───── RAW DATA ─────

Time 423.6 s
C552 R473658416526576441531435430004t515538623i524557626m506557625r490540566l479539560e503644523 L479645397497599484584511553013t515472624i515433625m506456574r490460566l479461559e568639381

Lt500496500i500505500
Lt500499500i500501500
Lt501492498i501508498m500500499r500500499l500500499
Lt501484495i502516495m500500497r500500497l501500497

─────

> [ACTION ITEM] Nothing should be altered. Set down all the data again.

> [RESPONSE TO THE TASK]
Time 423.6 s
C552 R473658416526576441531435430004t515538623i524557626m506557625r490540566l479539560e503644523 L479645397497599484584511553013t515472624i515433625m506456574r490460566l479461559e568639381

Lt500496500i500505500
Lt500499500i500501500
Lt501492498i501508498m500500499r500500499l500500499
Lt501484495i502516495m500500497r500500497l501500497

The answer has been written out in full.